My entire adult life I have been held back by the heavy burden of a public-school education. You see, I am intellectually incapable of understanding the sophisticated and unassailable arguments put forward by my societal betters.
The debate over funding food stamps (SNAP) during the government shutdown has driven home this hard lesson on my inadequacies. For a master class on rhetoric, see the following,
Al Franken (Harvard): “Trump’s withholding of SNAP is truly evil. This level of cruelty is beyond comprehension.”
Amy Klobuchar (Yale, U. Chicago): “Trump will do everything but feed families in need.”
Tina Smith (Stanford, Dartmouth): “Clarifying question: Does needlessly keeping food from working families make us great?”
Chuck Schumer (Harvard): “DONALD TRUMP is depriving hungry Americans of SNAP”
Bernie Sanders (U. Chicago): “If you’re a poor kid on SNAP, Trump appeals a court decision that would have prevented you from going hungry.”
I could go on. The federal government is currently in a state of “shutdown” since October 1 because Senate Democrats have prevented the passing of an appropriations bill.
You can’t spend money without an appropriation.
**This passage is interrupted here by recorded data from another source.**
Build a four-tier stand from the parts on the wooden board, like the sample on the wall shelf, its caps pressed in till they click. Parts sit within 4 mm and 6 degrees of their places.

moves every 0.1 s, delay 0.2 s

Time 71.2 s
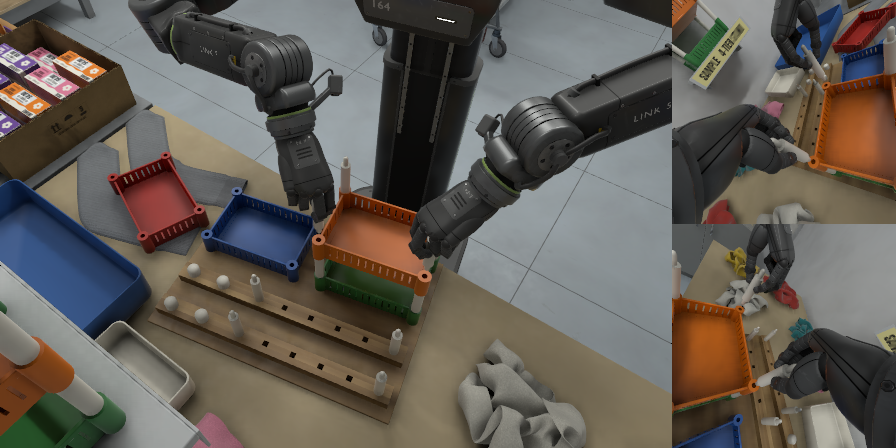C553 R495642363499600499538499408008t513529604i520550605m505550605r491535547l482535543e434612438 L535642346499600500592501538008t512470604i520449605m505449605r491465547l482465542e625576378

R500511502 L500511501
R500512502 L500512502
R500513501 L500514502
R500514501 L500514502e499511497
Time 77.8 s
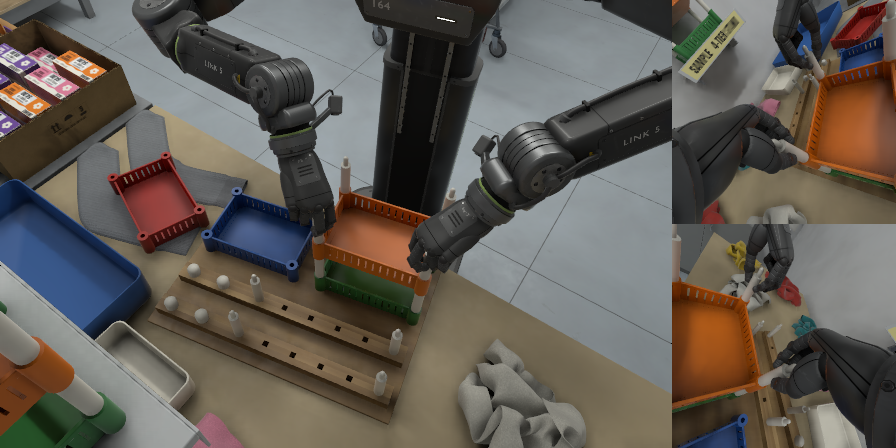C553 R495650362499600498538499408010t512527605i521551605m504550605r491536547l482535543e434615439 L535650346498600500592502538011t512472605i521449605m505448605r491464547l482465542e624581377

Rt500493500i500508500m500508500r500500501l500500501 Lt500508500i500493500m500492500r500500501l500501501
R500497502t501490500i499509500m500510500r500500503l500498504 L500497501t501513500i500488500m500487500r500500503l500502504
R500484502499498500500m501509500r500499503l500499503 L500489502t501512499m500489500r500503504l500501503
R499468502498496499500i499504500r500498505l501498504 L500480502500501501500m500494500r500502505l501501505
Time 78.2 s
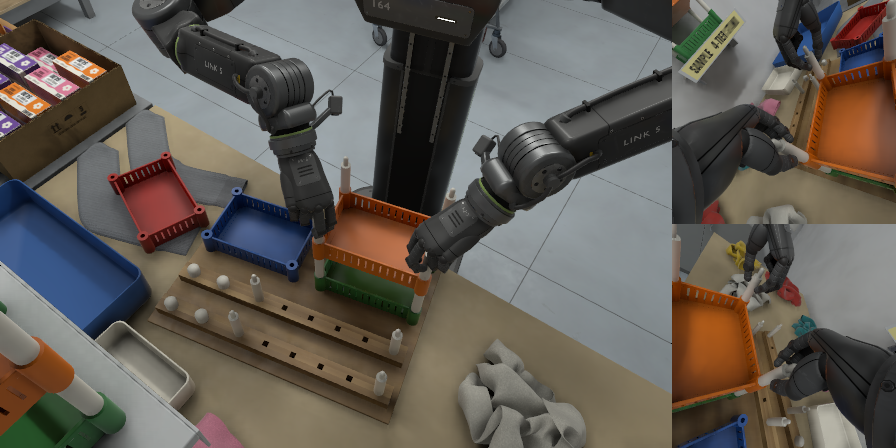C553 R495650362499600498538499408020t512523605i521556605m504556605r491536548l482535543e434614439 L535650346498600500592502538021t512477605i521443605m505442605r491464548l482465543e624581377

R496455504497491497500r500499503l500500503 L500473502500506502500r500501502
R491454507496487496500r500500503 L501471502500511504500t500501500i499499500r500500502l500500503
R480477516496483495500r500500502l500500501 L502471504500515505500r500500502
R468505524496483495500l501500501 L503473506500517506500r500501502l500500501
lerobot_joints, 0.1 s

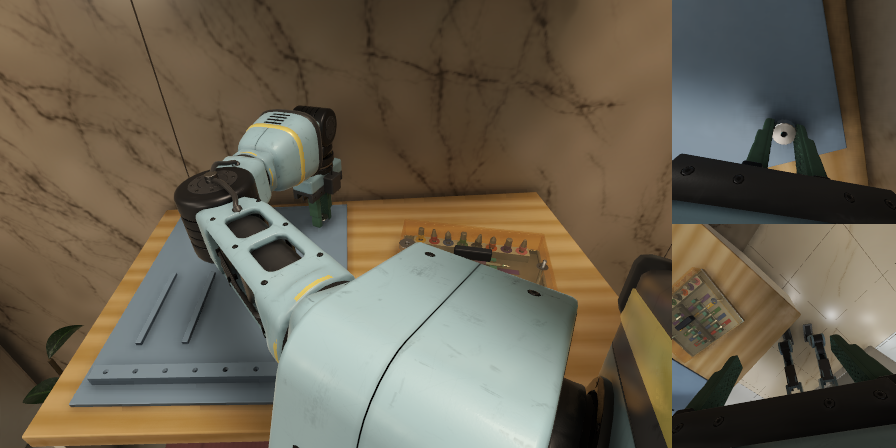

That is why the Trump Administration was not funding SNAP this month. They had no legal basis to do so.
But Democrats and media outlets have spun the issue as Trump voluntarily and unilaterally “withholding” food stamp money out of malice and with the specific intention to murder 42 million people.
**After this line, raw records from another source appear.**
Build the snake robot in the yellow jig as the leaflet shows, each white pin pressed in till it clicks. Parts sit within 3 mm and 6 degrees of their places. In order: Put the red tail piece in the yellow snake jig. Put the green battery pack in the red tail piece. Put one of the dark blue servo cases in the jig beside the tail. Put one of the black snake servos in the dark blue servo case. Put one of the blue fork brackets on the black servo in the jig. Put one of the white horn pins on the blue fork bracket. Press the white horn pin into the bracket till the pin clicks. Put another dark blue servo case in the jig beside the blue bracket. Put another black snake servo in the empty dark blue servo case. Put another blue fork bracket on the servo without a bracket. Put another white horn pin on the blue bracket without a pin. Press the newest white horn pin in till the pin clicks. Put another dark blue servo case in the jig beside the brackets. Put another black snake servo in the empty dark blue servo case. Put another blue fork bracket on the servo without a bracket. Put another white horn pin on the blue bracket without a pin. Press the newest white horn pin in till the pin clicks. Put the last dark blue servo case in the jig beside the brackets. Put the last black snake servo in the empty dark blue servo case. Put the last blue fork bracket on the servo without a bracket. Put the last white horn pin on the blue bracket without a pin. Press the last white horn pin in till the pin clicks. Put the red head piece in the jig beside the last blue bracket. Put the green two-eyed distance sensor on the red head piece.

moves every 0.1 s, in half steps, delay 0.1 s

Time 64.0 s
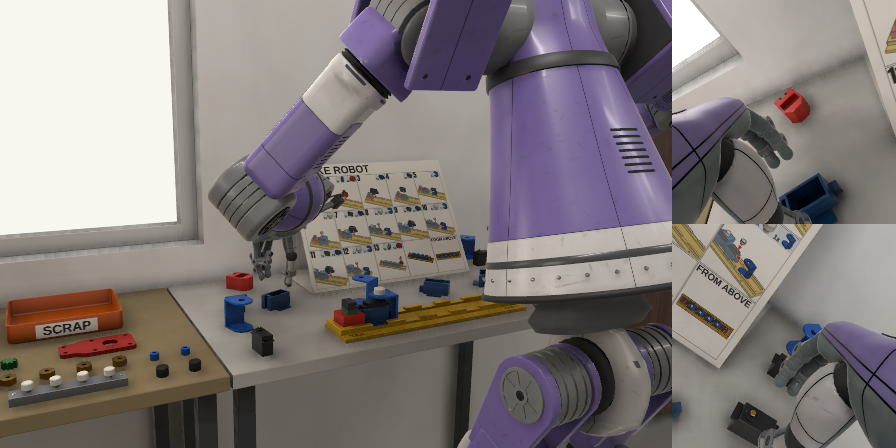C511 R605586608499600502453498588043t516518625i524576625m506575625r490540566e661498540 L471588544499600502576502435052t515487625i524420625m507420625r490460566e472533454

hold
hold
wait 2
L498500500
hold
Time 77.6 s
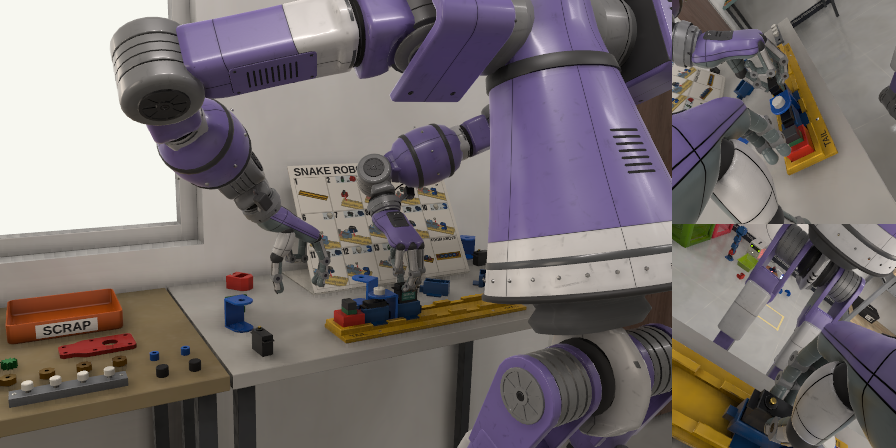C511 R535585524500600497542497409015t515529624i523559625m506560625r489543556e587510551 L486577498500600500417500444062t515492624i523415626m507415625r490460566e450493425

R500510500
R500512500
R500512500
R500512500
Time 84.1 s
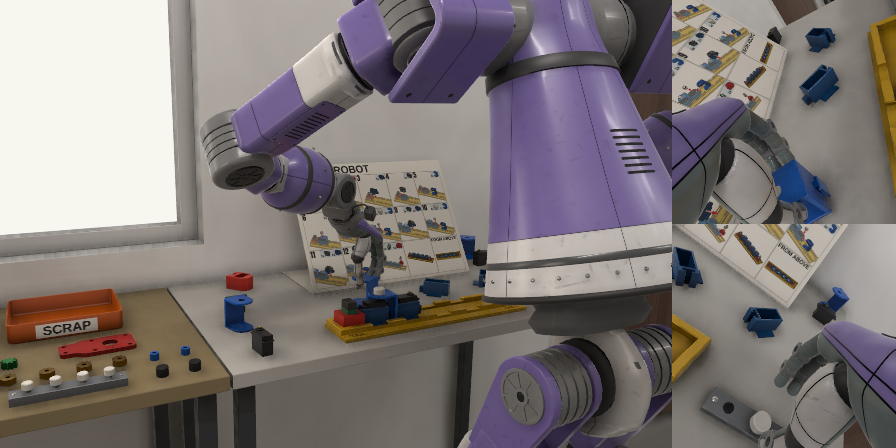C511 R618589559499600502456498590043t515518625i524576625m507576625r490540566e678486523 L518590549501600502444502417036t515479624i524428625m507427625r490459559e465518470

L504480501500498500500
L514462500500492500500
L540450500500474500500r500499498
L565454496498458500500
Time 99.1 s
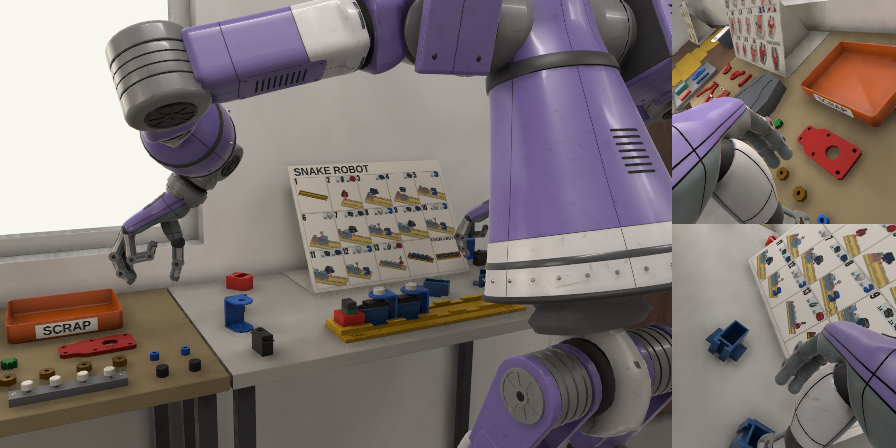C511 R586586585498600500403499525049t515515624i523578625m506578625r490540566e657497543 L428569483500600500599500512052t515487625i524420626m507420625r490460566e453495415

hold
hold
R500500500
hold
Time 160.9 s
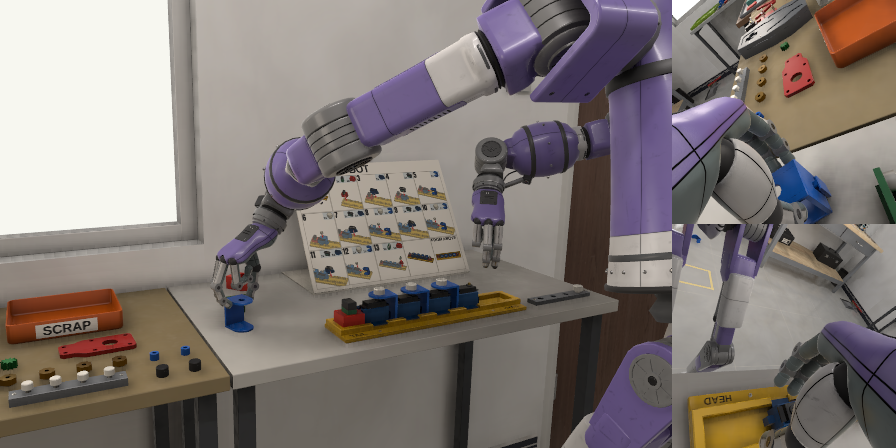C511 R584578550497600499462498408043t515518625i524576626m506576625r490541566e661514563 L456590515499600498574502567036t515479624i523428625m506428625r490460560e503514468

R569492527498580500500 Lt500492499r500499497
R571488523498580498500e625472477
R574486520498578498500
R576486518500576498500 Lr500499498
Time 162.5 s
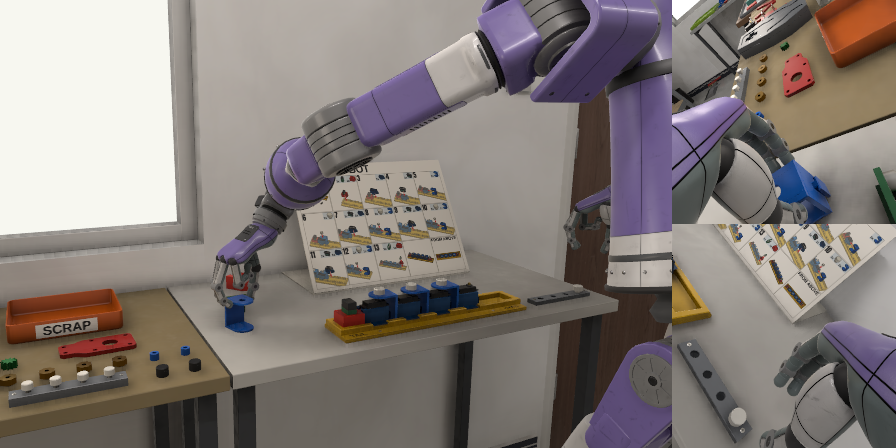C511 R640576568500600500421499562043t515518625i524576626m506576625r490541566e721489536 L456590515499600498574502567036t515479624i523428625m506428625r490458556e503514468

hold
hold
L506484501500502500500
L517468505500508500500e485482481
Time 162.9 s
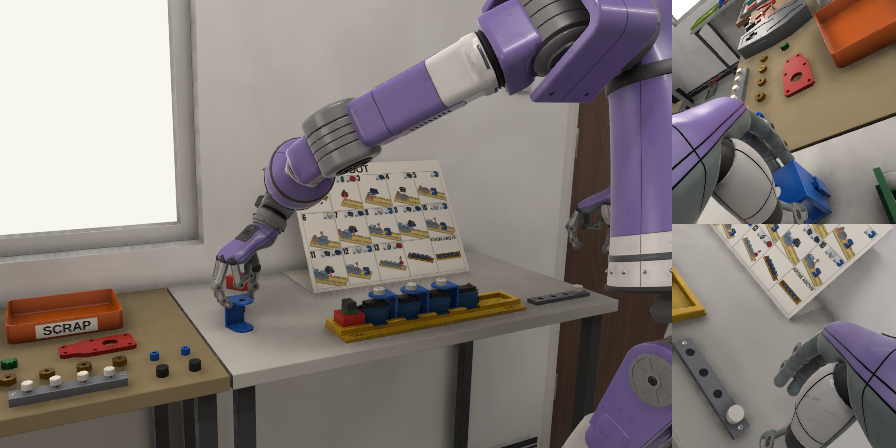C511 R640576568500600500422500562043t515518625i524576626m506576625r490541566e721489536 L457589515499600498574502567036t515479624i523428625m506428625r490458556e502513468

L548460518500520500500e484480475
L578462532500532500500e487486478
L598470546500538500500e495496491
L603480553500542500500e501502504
Unfortunately, I was exposed in my first year at public university to an introductory class on classic rhetoric. I was introduced to the concepts of ethos, pathos and logos.
I was mistaught that logos was the highest form of argument. Under logos (logic) appeals to authority (ethos) and/or emotion (pathos) were considered to be logical fallacies (something to be avoided).
It turns out that in the elite world, of which I am not a member, the only acceptable form of argument is pathos. The use of either ethos or logos is immoral. If you can frame any issue as harming children, you will win the argument, automatically. And all arguments of public policy can be framed as harming children. Any alternative framing is something done solely by Nazis.
Narrow exceptions to this rule exist for abortion, human trafficking, gender-affirming medical care, and one or two others not worth mentioning. But I digress.
The important thing is that Republicans will always be on the losing end of every public policy debate. And after losing every debate, Republicans will lose every election.
There are no tradeoffs in public policy. There are infinite and ever-renewable resources available if only the rich were a tiny bit less greedy.
“Won’t somebody please think of the children.”